My friend still did not like it, apparently. Neither did those in the mailing lists.

In defense of false ads

There have been numerous complaints by cellphone users about misleading advertisements. Service providers are racing to attract consumers in a Bertrand price war, using advertisements as attractor. Some ads are extremely dumb.

Should the government take any action on this?

No. Banning false advertising only reflects the belief that the average people, consumer, is stupid. It is as if, as Stigler said, individual consumer can in no way detect fraudulent claims and promises. So he has to be protected from his own incompetence. That's nonsense.

Monday, April 07, 2008

Cafe Salemba's newest member: Lintar Shidiq


The Café welcomes its newest member: Lintar Angestu Wijanarko Shidiq. Congratulations to Rizal and Sisilia in Washington, D.C. Here's Lintar's picture. Aco told me he asked Rizal, "Dude, why didn't you tell me?". And Rizal responded, "Been busy at the hospital, Mate. Lintar's bilirubin was rather high; but he's now fine and sleeping -- after I read him some micro foundation of Keynesian economics".

Wednesday, April 02, 2008

Which Rice Price is Which

I am confused.

Some months ago, when the domestic rice price was high --due to shortage--, and the international price low, we didn't want to import because, some said, it would hurt the rice farmers, eventhough when majority net consumers would love to have lower imported rice price.

Now, when the domestic price is low --due to harvest season--, and the international price high, we don't want to export because, some says, it would be good to have large domestic reserve to protect the rice consumers, eventhough at the cost of, well, the rice farmers who may gain for that high international price.
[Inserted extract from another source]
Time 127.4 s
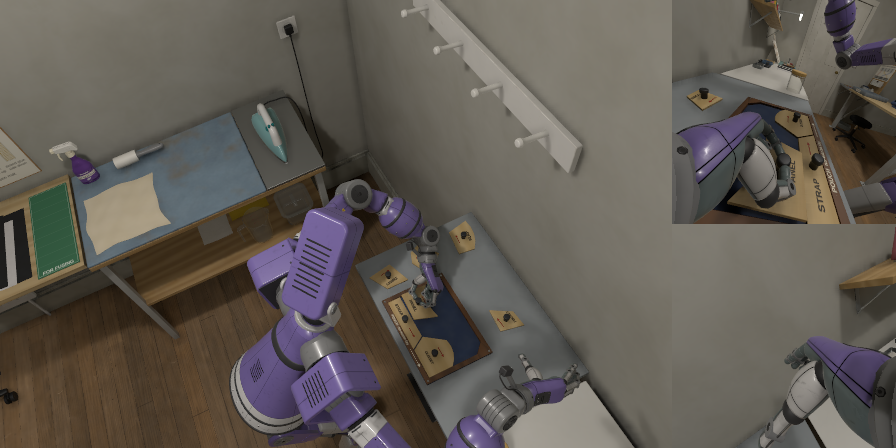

So which one is which --defending the rice farmers or consumers? I am scratching my head.

Meanwhile, if BPS said that in January 2008, in 11 regions the farmer's term of trade increases while the other 11 otherwise, but nationally it goes up by 0.04 percent, can we say that the farmer's purchasing power decline, as that headline's subtitle suggest? Note, too, it was on January when the harvest didn't come yet.

On why the rice price persists high despite harvest time, it's the demand-supply mechanism. The article itself says that the demand increases significantly in Batam, Bangka, Pontianak, and Pekanbaru. Can you guess why? Yes, because international price and demand is high, exporting rice is profitable, and in those area, it is likely easier to sell the rice out. The law of one price, the economist friend would tell you.

If you really want to help rice farmers, what you should do is not to pile up national reserves, but get them more access to international market to outdo the middlemen that you keep blaming on the disparity between consumer and producer rice price. Or in other words, make the rice middlemen services market competitive and let the rice farmers enjoy the high international rice --if you really want to defend them, of course.